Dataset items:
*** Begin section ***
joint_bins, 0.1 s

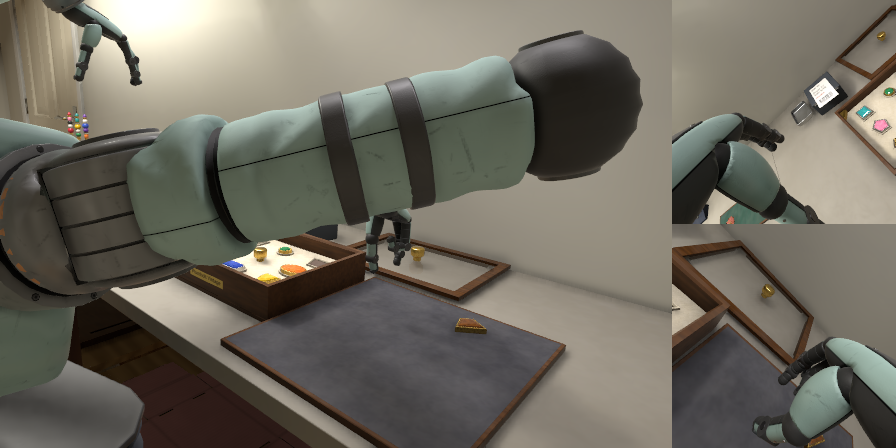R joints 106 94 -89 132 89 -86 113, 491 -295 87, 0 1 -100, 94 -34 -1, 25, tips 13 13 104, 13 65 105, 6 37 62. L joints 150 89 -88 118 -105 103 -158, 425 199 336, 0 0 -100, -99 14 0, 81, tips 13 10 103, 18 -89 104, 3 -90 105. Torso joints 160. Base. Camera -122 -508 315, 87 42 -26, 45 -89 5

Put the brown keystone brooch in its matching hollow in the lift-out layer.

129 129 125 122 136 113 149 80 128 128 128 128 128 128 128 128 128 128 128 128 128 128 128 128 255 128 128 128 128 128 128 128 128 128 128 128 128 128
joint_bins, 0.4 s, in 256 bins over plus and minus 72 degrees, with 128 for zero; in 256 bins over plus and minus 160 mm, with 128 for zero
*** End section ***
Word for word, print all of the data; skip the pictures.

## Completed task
joint_bins, 0.1 s

R joints 106 94 -89 132 89 -86 113, 491 -295 87, 0 1 -100, 94 -34 -1, 25, tips 13 13 104, 13 65 105, 6 37 62. L joints 150 89 -88 118 -105 103 -158, 425 199 336, 0 0 -100, -99 14 0, 81, tips 13 10 103, 18 -89 104, 3 -90 105. Torso joints 160. Base. Camera -122 -508 315, 87 42 -26, 45 -89 5

Put the brown keystone brooch in its matching hollow in the lift-out layer.

129 129 125 122 136 113 149 80 128 128 128 128 128 128 128 128 128 128 128 128 128 128 128 128 255 128 128 128 128 128 128 128 128 128 128 128 128 128
joint_bins, 0.4 s, in 256 bins over plus and minus 72 degrees, with 128 for zero; in 256 bins over plus and minus 160 mm, with 128 for zero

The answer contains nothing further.